Monthly Blog Article – November 2017

How to avoid common office design mistakes

Written by: Suz Miller (Yellow 6 Design – Director)

If you have a poorly designed office, then you and your staff may be experiencing a negative atmosphere at work, due to low levels of collaboration, efficiency and morale.

Below we have put together five of the best methods we believe can help you avoid office design mistakes that are commonly made.


As with any god project, preparation in key. A common mistake is to underestimate and undervalue the briefing and research process before embarking on a new office design project, whether it be a full relocation or a small refurbishment. We would say this, but contact a professional. You will discover that workplace designers will be able to unlock the potential of your space to enable you to get the most of it and from your team.

It is important to give enough time to the briefing stage of the design process, so that both you and your designers can narrow down…

  • How much space do you actually need.

If you’re considering relocating, a spatial analysis would be a great first step.

  • What is vital for your office/staff to function?

Do you need a space for the large purple company dinosaur or whiteboards on every available surface maybe?

  • What would you like your office to say about your company?

What is your tone of voice for both your internal and external clients. Do you want to be calm and efficient or quirky and creative.

  • The closed office versus open plan conversation
  • Touchdown / hot desk / collaboration / contact centre / noise / manned reception….

Many things to consider

  • If it’s not right, keep going until it is.

Designers would much rather you tell us this stage that the dinosaur is in the wrong place. Once it’s been modelled in 3D, detailed in all the drawings, been to council and been structurally engineered it’s pretty hard to change!

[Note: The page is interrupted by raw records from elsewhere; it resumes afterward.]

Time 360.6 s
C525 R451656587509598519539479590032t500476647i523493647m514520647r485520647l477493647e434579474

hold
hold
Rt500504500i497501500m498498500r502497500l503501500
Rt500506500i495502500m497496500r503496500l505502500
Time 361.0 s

It never does. In our industry, people will see an office that they would like to replicate, and assume that they can imitate that design and have the same in their own space. Unfortunately, this is not the case, as every business is different. From the way businesses operate, to how their staff function to what they actually require. Therefore incorporating another’s design model, will most likely fail. We do love however when clients come armed with a battery of Pinterest Images that they love. This helps us understand the aesthetic of their brand, what they are trying to say through the design of their office. The planning will be totally different in every space though…why recreate someone else’s design when you can have your very own!

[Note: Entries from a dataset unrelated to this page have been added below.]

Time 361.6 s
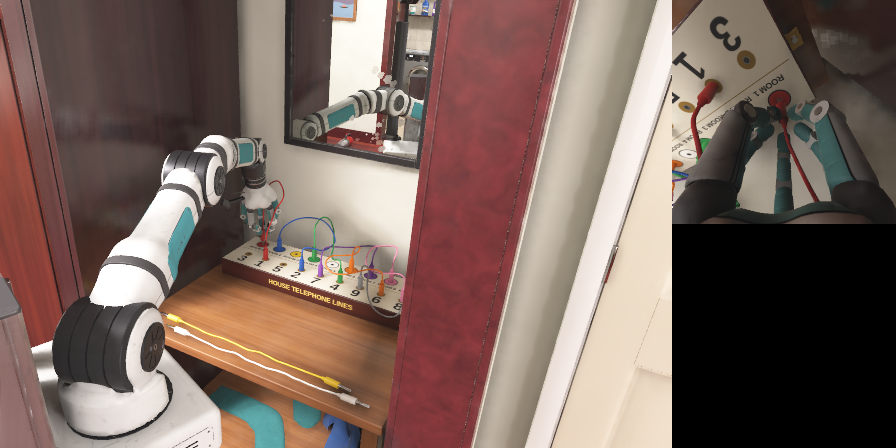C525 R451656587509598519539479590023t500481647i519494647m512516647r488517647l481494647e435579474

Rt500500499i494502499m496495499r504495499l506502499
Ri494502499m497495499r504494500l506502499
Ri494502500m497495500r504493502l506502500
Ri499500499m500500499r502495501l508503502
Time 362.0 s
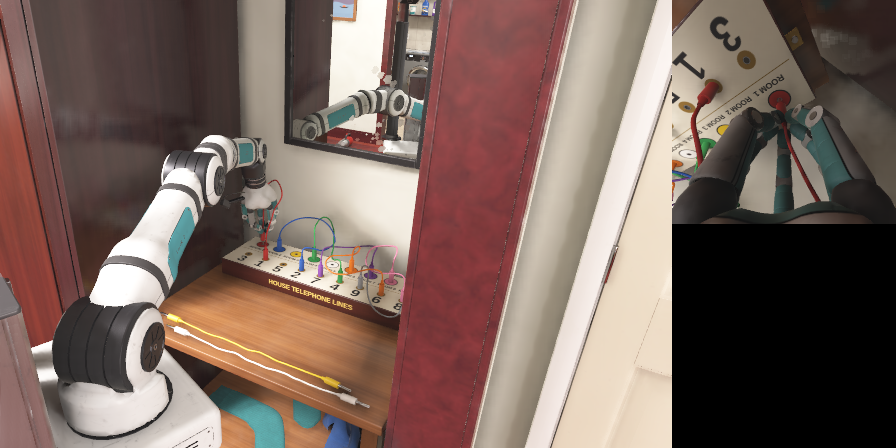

The balance of spaces in your office is incredibly important. From open plan to quiet, to confidential meeting, to social space, to somewhere to store your gym bag / instant noodles (we all know this is what mobiles are for). We as human beings need different environments for different tasks. Again something to consider in the planning stage, even before you choose a new building (see that spatial analysis will come in handy again). Spaces can cross over into each other on accession – social can be collaborative / informal meeting etc. However you achieve it, it is incredibly important to provide these different areas for a healthy and productive working environment.


As discussed throughout this article, it is important for the workplace environment to match the needs and interests of its employee’s. A good way to do this is an employee survey and we can help with this too. Ask people what they like / need / want in their new office space. Ask them what they like / don’t like about their current environment before you start the planning process, or in the very early stages. You will likely get at least one request for a Jacuzzi. Designers love these surveys. By involving and consulting your employees in the process, you are creating an office that can empower staff to perform to the best of their abilities, as they will feel included – apart from there being no Jacuzzi. Also, work with your designer. We love to listen and to solve problems and if you really have to have the hot tub, we will make it happen.


It’s important for any design project to be an enjoyable experience. Designers are much more likely to create an environment that exceeds your expectations if the process is a happy one. We are here to listen to you, don’t hold back. Client / designer relationships must be strong and there must be mutual respect and trust throughout the process, but if we can go through the process with some enjoyable educational tours, furniture visits, cake and some laughs, why not I say!